0.edges=data1_edges.txt
朋友关系的边属性信息,其中关系为无向关系,注意的是neo4j中的id为一个不可变的自增长整数,所以边和圈子文件中的id比实际id大1
0.circles=data1_circles.txt
圈子关系,其中我们需要循环创建一个首位连接的圈子关系(后来我将圈子关系修改为一个属性值,这样方便查询)
0.egofeat=data1_egofeat.txt
中心节点的属性信息(这个节点表示的人认识所有人)
节点数据导入(包含圈子属性)
代码如下:
def main():
join_str = '_'
#设置特征名拼接符
count1 = len(open("data1_featnames.txt", 'r').readlines())

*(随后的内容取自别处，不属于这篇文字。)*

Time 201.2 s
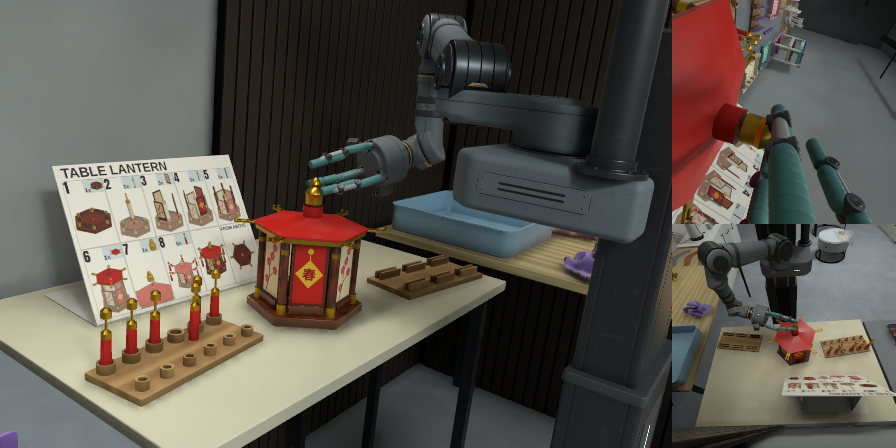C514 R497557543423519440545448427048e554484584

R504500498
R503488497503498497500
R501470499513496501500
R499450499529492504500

featnames = open("data1_featnames.txt", "r")
feature_data = pd.DataFrame(columns=['num', 'fea_name', 'fea_data'])
fea_count = []
#遍历所有节点属性
for i in range(count1):
contents = featnames.readline()
contents_list = contents.split(';')
if len(contents_list) == 2:
first = contents_list[0].split(' ')
second = contents_list[1].split(' ')
feature_data = feature_data.append({'num': int(first[0]), 'fea_name': first[1], 'fea_data': int(second[2])},
ignore_index=True)
if first[1] not in fea_count:
fea_count.append(first[1])
elif len(contents_list) == 3:
first = contents_list[0].split(' ')
third = contents_list[2].split(' ')
feature_data = feature_data.append({'num': int(first[0]), 'fea_name': first[1] + join_str + contents_list[1],
'fea_data': int(third[2])}, ignore_index=True)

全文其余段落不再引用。